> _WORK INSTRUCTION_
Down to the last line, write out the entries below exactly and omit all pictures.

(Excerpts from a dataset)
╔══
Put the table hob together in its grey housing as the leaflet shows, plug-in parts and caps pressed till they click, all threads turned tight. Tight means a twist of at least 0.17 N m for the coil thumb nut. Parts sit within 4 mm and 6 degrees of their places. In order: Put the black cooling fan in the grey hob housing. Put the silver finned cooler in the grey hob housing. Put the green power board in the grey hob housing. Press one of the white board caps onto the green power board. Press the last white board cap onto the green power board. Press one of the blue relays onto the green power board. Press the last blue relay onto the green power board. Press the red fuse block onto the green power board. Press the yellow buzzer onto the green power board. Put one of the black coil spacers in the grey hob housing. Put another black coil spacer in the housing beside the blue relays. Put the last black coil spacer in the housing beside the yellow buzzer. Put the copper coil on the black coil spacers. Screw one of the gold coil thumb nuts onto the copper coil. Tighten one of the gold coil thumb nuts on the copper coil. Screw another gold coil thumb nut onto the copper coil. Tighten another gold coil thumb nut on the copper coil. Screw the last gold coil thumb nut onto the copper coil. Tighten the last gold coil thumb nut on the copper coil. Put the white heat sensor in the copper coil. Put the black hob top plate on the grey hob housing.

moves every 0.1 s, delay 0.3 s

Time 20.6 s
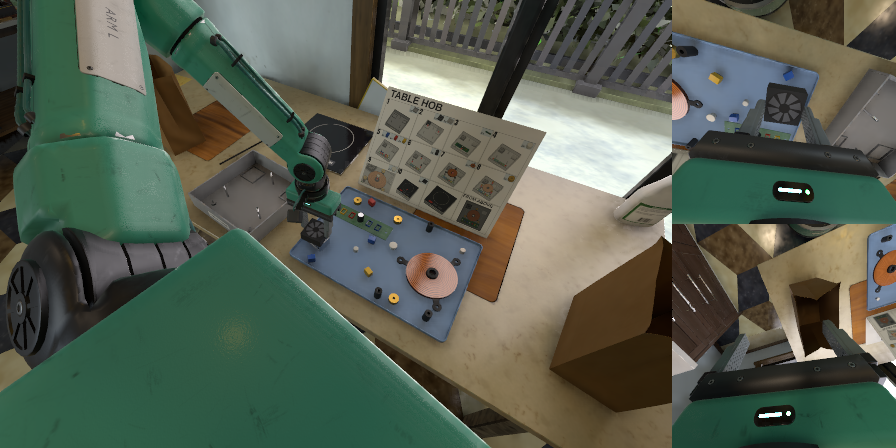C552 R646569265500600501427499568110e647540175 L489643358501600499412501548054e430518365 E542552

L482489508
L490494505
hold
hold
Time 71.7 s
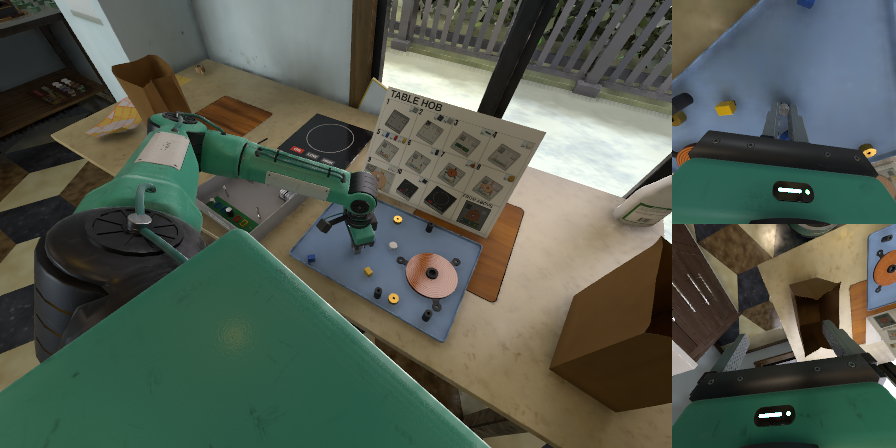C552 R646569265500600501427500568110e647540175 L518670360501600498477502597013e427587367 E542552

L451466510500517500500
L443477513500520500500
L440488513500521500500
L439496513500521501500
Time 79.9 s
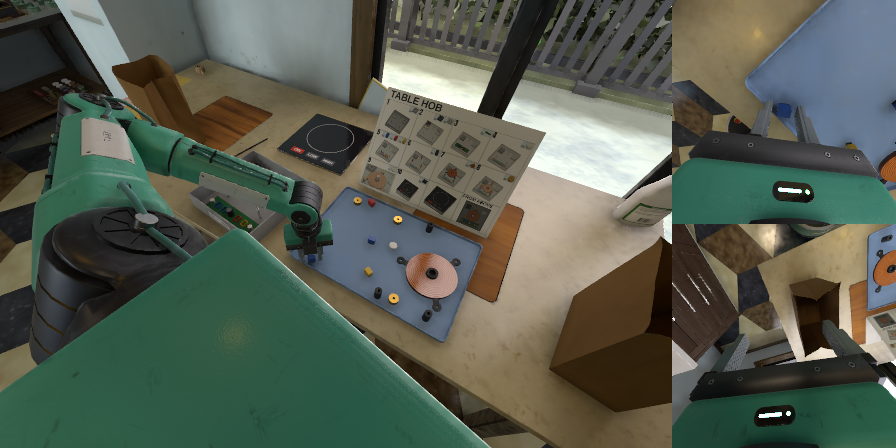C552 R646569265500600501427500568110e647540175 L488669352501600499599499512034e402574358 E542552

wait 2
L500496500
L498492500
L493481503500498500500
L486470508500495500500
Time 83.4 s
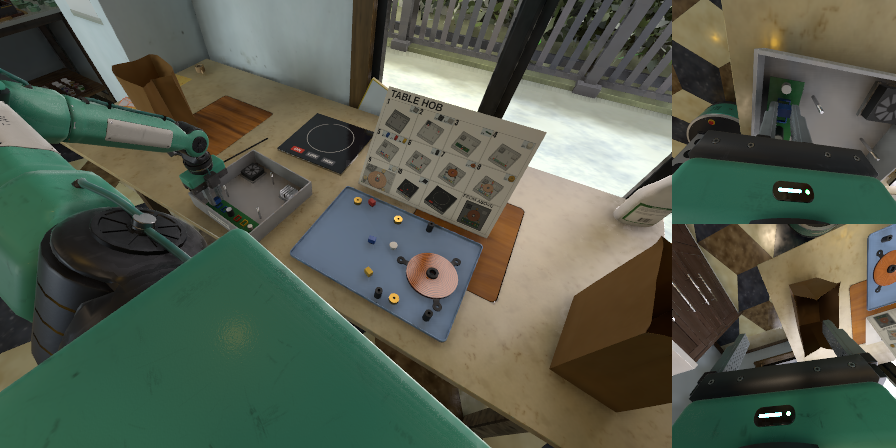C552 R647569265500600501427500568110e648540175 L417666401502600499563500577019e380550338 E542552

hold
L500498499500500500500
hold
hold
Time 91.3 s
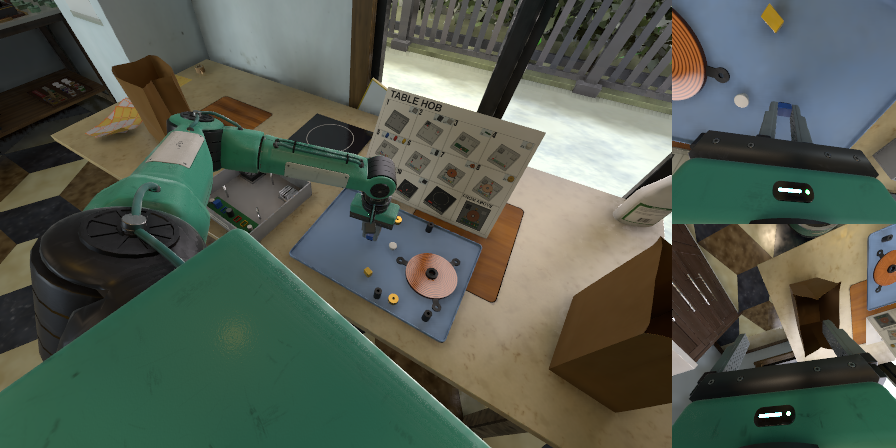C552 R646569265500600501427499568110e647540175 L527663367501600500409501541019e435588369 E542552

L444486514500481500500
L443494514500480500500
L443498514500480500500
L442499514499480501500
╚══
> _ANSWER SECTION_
Put the table hob together in its grey housing as the leaflet shows, plug-in parts and caps pressed till they click, all threads turned tight. Tight means a twist of at least 0.17 N m for the coil thumb nut. Parts sit within 4 mm and 6 degrees of their places. In order: Put the black cooling fan in the grey hob housing. Put the silver finned cooler in the grey hob housing. Put the green power board in the grey hob housing. Press one of the white board caps onto the green power board. Press the last white board cap onto the green power board. Press one of the blue relays onto the green power board. Press the last blue relay onto the green power board. Press the red fuse block onto the green power board. Press the yellow buzzer onto the green power board. Put one of the black coil spacers in the grey hob housing. Put another black coil spacer in the housing beside the blue relays. Put the last black coil spacer in the housing beside the yellow buzzer. Put the copper coil on the black coil spacers. Screw one of the gold coil thumb nuts onto the copper coil. Tighten one of the gold coil thumb nuts on the copper coil. Screw another gold coil thumb nut onto the copper coil. Tighten another gold coil thumb nut on the copper coil. Screw the last gold coil thumb nut onto the copper coil. Tighten the last gold coil thumb nut on the copper coil. Put the white heat sensor in the copper coil. Put the black hob top plate on the grey hob housing.

moves every 0.1 s, delay 0.3 s

Time 20.6 s
C552 R646569265500600501427499568110e647540175 L489643358501600499412501548054e430518365 E542552

L482489508
L490494505
hold
hold
Time 71.7 s
C552 R646569265500600501427500568110e647540175 L518670360501600498477502597013e427587367 E542552

L451466510500517500500
L443477513500520500500
L440488513500521500500
L439496513500521501500
Time 79.9 s
C552 R646569265500600501427500568110e647540175 L488669352501600499599499512034e402574358 E542552

wait 2
L500496500
L498492500
L493481503500498500500
L486470508500495500500
Time 83.4 s
C552 R647569265500600501427500568110e648540175 L417666401502600499563500577019e380550338 E542552

hold
L500498499500500500500
hold
hold
Time 91.3 s
C552 R646569265500600501427499568110e647540175 L527663367501600500409501541019e435588369 E542552

L444486514500481500500
L443494514500480500500
L443498514500480500500
L442499514499480501500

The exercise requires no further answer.